Cela me fit presque un électrochoc.

Je manquai de trébucher et prétextai la fatigue pour planter là cet Italien trop pressant. Je n’avais qu’une envie : partir, enlever mes pantoufles de vair et ma robe de bal pour me réfugier dans mon lit. Je filai à l’anglaise, n’envoyant qu’un texto à Ingrid et à Pietro pour les prévenir que je rentrais à pied.

La marche me fit du bien, la nuit était frémissante et enveloppante comme un plaid en hiver et je ne croisai pas un chat en remontant vers la ville. Cargèse dormait dans la langueur estivale et il n’y avait pas un son, pas un souffle, à part le bruit de mes talons sur le sol et celui de la mer en contrebas.
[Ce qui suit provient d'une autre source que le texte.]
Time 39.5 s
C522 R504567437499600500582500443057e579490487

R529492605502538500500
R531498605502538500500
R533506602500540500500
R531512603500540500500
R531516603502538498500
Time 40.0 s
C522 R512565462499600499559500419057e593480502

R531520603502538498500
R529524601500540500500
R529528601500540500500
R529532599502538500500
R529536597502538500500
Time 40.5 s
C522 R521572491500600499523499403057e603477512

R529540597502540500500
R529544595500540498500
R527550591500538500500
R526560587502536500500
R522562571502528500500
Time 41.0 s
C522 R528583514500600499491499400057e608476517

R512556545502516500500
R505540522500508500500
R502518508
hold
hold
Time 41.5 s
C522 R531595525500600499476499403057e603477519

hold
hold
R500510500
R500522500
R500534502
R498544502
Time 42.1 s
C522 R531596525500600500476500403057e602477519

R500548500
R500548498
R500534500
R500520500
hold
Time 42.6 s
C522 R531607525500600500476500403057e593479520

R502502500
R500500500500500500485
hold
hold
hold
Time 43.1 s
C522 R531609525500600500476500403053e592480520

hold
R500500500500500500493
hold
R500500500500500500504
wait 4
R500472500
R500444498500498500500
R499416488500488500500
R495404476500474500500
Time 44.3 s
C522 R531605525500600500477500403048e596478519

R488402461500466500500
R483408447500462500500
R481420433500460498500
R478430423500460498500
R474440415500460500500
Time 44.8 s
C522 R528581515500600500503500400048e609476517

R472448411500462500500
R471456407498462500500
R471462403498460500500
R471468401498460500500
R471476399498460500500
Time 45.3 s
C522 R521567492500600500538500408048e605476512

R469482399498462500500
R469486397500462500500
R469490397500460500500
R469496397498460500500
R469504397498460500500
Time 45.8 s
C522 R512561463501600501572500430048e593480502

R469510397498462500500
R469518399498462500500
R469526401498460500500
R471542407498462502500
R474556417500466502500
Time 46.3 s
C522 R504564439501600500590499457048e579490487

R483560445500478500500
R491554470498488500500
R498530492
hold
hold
A mon arrivée, Chiara était couchée. Je pris donc soin de ne pas faire de bruit. Je vidai un demi-pot de démaquillant pour retrouver mon vrai visage, posai amoureusement la robe d’Ingrid sur le dossier de ma chaise et m’offris une douche salvatrice.

Puis je me mis au lit, à la fois triste et lucide sur le ridicule infiniment prévisible de la situation. Une fois de plus, il suffisait d’une jupe et d’une minette pour que Louka oublie mon existence… Ou presque.

Car pendant que je dormais se joua une petite scène dont j’aurais pu ne jamais entendre parler, mais qu’Ingrid ne manqua pas de me raconter dans les jours qui suivirent.

*Cendrillon, de Téléphone ; in Dure Limite, 1982.